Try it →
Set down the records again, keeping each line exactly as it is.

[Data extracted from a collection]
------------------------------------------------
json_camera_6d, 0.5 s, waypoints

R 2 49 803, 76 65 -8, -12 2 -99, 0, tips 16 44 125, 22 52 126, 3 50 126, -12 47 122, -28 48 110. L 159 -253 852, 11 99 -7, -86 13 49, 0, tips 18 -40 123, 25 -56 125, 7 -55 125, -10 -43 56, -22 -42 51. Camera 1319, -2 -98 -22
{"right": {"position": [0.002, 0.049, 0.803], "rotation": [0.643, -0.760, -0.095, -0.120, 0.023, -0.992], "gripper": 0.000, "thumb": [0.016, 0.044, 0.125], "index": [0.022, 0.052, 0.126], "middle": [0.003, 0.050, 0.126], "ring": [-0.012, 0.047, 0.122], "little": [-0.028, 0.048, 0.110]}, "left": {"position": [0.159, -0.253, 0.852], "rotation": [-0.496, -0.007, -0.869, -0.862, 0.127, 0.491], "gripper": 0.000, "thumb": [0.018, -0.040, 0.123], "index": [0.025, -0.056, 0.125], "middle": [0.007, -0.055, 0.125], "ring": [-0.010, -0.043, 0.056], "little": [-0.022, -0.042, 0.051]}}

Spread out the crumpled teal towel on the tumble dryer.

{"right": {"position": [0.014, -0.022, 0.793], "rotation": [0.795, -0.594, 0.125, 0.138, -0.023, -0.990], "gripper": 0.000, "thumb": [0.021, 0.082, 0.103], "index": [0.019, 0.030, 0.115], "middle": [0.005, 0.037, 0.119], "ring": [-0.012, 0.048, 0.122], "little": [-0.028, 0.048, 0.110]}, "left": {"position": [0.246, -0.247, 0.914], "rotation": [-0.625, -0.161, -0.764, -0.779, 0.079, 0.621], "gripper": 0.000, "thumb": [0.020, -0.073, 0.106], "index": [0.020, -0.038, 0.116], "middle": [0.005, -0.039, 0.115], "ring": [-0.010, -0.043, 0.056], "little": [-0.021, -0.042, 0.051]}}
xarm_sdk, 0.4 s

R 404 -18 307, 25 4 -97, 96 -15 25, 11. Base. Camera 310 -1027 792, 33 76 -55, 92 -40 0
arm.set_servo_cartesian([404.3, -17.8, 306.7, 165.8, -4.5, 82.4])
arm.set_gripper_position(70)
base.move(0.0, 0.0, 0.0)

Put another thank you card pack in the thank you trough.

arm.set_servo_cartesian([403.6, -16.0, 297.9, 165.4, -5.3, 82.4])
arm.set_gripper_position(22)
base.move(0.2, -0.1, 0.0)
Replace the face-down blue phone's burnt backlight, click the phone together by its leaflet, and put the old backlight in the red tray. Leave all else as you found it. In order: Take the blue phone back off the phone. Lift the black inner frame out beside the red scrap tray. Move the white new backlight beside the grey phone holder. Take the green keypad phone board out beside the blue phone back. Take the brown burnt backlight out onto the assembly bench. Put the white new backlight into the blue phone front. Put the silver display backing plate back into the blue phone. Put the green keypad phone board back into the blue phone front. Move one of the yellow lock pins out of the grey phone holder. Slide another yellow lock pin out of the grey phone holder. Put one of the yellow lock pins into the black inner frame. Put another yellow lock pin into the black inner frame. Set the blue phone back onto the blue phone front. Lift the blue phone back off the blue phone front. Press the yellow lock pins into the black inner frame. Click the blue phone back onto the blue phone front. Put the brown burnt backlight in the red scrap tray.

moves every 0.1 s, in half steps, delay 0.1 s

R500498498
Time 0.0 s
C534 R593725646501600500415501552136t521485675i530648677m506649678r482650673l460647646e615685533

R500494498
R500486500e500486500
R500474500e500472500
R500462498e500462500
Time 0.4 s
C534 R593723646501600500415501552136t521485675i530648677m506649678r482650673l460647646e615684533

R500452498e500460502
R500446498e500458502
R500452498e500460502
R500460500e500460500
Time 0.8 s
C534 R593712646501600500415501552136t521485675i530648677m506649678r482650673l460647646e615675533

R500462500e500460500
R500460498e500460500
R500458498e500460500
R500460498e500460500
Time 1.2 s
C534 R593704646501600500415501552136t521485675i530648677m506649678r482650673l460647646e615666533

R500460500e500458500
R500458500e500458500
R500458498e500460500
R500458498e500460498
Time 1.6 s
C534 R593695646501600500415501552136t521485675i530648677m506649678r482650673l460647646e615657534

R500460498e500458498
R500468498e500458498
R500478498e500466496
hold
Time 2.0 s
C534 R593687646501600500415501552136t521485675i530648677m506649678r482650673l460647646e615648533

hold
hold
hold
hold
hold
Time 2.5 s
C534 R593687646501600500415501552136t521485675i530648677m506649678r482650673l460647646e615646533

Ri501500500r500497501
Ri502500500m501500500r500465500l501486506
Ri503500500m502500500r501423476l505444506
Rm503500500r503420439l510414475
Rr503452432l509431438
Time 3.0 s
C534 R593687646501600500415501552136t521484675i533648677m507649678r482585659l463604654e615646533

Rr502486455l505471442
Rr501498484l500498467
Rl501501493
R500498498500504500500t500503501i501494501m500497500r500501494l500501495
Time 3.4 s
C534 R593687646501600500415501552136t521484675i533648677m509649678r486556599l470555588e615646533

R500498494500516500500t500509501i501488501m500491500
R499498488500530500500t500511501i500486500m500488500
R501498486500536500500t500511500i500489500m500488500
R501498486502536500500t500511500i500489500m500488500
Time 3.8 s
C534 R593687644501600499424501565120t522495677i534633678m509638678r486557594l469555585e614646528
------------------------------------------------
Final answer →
json_camera_6d, 0.5 s, waypoints

R 2 49 803, 76 65 -8, -12 2 -99, 0, tips 16 44 125, 22 52 126, 3 50 126, -12 47 122, -28 48 110. L 159 -253 852, 11 99 -7, -86 13 49, 0, tips 18 -40 123, 25 -56 125, 7 -55 125, -10 -43 56, -22 -42 51. Camera 1319, -2 -98 -22
{"right": {"position": [0.002, 0.049, 0.803], "rotation": [0.643, -0.760, -0.095, -0.120, 0.023, -0.992], "gripper": 0.000, "thumb": [0.016, 0.044, 0.125], "index": [0.022, 0.052, 0.126], "middle": [0.003, 0.050, 0.126], "ring": [-0.012, 0.047, 0.122], "little": [-0.028, 0.048, 0.110]}, "left": {"position": [0.159, -0.253, 0.852], "rotation": [-0.496, -0.007, -0.869, -0.862, 0.127, 0.491], "gripper": 0.000, "thumb": [0.018, -0.040, 0.123], "index": [0.025, -0.056, 0.125], "middle": [0.007, -0.055, 0.125], "ring": [-0.010, -0.043, 0.056], "little": [-0.022, -0.042, 0.051]}}

Spread out the crumpled teal towel on the tumble dryer.

{"right": {"position": [0.014, -0.022, 0.793], "rotation": [0.795, -0.594, 0.125, 0.138, -0.023, -0.990], "gripper": 0.000, "thumb": [0.021, 0.082, 0.103], "index": [0.019, 0.030, 0.115], "middle": [0.005, 0.037, 0.119], "ring": [-0.012, 0.048, 0.122], "little": [-0.028, 0.048, 0.110]}, "left": {"position": [0.246, -0.247, 0.914], "rotation": [-0.625, -0.161, -0.764, -0.779, 0.079, 0.621], "gripper": 0.000, "thumb": [0.020, -0.073, 0.106], "index": [0.020, -0.038, 0.116], "middle": [0.005, -0.039, 0.115], "ring": [-0.010, -0.043, 0.056], "little": [-0.021, -0.042, 0.051]}}
xarm_sdk, 0.4 s

R 404 -18 307, 25 4 -97, 96 -15 25, 11. Base. Camera 310 -1027 792, 33 76 -55, 92 -40 0
arm.set_servo_cartesian([404.3, -17.8, 306.7, 165.8, -4.5, 82.4])
arm.set_gripper_position(70)
base.move(0.0, 0.0, 0.0)

Put another thank you card pack in the thank you trough.

arm.set_servo_cartesian([403.6, -16.0, 297.9, 165.4, -5.3, 82.4])
arm.set_gripper_position(22)
base.move(0.2, -0.1, 0.0)
Replace the face-down blue phone's burnt backlight, click the phone together by its leaflet, and put the old backlight in the red tray. Leave all else as you found it. In order: Take the blue phone back off the phone. Lift the black inner frame out beside the red scrap tray. Move the white new backlight beside the grey phone holder. Take the green keypad phone board out beside the blue phone back. Take the brown burnt backlight out onto the assembly bench. Put the white new backlight into the blue phone front. Put the silver display backing plate back into the blue phone. Put the green keypad phone board back into the blue phone front. Move one of the yellow lock pins out of the grey phone holder. Slide another yellow lock pin out of the grey phone holder. Put one of the yellow lock pins into the black inner frame. Put another yellow lock pin into the black inner frame. Set the blue phone back onto the blue phone front. Lift the blue phone back off the blue phone front. Press the yellow lock pins into the black inner frame. Click the blue phone back onto the blue phone front. Put the brown burnt backlight in the red scrap tray.

moves every 0.1 s, in half steps, delay 0.1 s

R500498498
Time 0.0 s
C534 R593725646501600500415501552136t521485675i530648677m506649678r482650673l460647646e615685533

R500494498
R500486500e500486500
R500474500e500472500
R500462498e500462500
Time 0.4 s
C534 R593723646501600500415501552136t521485675i530648677m506649678r482650673l460647646e615684533

R500452498e500460502
R500446498e500458502
R500452498e500460502
R500460500e500460500
Time 0.8 s
C534 R593712646501600500415501552136t521485675i530648677m506649678r482650673l460647646e615675533

R500462500e500460500
R500460498e500460500
R500458498e500460500
R500460498e500460500
Time 1.2 s
C534 R593704646501600500415501552136t521485675i530648677m506649678r482650673l460647646e615666533

R500460500e500458500
R500458500e500458500
R500458498e500460500
R500458498e500460498
Time 1.6 s
C534 R593695646501600500415501552136t521485675i530648677m506649678r482650673l460647646e615657534

R500460498e500458498
R500468498e500458498
R500478498e500466496
hold
Time 2.0 s
C534 R593687646501600500415501552136t521485675i530648677m506649678r482650673l460647646e615648533

hold
hold
hold
hold
hold
Time 2.5 s
C534 R593687646501600500415501552136t521485675i530648677m506649678r482650673l460647646e615646533

Ri501500500r500497501
Ri502500500m501500500r500465500l501486506
Ri503500500m502500500r501423476l505444506
Rm503500500r503420439l510414475
Rr503452432l509431438
Time 3.0 s
C534 R593687646501600500415501552136t521484675i533648677m507649678r482585659l463604654e615646533

Rr502486455l505471442
Rr501498484l500498467
Rl501501493
R500498498500504500500t500503501i501494501m500497500r500501494l500501495
Time 3.4 s
C534 R593687646501600500415501552136t521484675i533648677m509649678r486556599l470555588e615646533

R500498494500516500500t500509501i501488501m500491500
R499498488500530500500t500511501i500486500m500488500
R501498486500536500500t500511500i500489500m500488500
R501498486502536500500t500511500i500489500m500488500
Time 3.8 s
C534 R593687644501600499424501565120t522495677i534633678m509638678r486557594l469555585e614646528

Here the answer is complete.